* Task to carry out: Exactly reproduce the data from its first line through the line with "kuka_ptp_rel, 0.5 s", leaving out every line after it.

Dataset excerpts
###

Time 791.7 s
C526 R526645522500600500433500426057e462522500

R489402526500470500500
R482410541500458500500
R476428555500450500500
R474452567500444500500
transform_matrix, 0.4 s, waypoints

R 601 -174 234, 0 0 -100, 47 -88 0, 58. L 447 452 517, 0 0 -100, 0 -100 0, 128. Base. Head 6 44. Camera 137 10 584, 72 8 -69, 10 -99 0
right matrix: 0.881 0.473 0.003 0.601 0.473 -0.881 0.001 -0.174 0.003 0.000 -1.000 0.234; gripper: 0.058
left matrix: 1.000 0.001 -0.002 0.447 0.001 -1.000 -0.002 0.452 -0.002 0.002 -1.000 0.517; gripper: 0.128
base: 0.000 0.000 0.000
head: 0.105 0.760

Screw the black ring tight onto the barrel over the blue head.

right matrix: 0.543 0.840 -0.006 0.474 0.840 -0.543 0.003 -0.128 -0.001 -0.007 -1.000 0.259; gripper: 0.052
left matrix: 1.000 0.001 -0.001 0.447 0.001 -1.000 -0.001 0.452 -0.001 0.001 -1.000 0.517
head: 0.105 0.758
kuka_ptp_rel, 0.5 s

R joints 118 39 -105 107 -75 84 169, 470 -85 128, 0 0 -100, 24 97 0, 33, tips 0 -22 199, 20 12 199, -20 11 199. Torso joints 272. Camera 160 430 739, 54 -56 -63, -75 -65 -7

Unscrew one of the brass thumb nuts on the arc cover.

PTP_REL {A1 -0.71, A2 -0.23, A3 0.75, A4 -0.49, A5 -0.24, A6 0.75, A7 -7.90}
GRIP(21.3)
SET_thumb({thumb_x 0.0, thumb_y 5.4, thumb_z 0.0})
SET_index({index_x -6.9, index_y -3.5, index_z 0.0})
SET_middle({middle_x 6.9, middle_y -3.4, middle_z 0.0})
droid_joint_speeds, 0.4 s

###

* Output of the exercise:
Time 791.7 s
C526 R526645522500600500433500426057e462522500

R489402526500470500500
R482410541500458500500
R476428555500450500500
R474452567500444500500
transform_matrix, 0.4 s, waypoints

R 601 -174 234, 0 0 -100, 47 -88 0, 58. L 447 452 517, 0 0 -100, 0 -100 0, 128. Base. Head 6 44. Camera 137 10 584, 72 8 -69, 10 -99 0
right matrix: 0.881 0.473 0.003 0.601 0.473 -0.881 0.001 -0.174 0.003 0.000 -1.000 0.234; gripper: 0.058
left matrix: 1.000 0.001 -0.002 0.447 0.001 -1.000 -0.002 0.452 -0.002 0.002 -1.000 0.517; gripper: 0.128
base: 0.000 0.000 0.000
head: 0.105 0.760

Screw the black ring tight onto the barrel over the blue head.

right matrix: 0.543 0.840 -0.006 0.474 0.840 -0.543 0.003 -0.128 -0.001 -0.007 -1.000 0.259; gripper: 0.052
left matrix: 1.000 0.001 -0.001 0.447 0.001 -1.000 -0.001 0.452 -0.001 0.001 -1.000 0.517
head: 0.105 0.758
kuka_ptp_rel, 0.5 s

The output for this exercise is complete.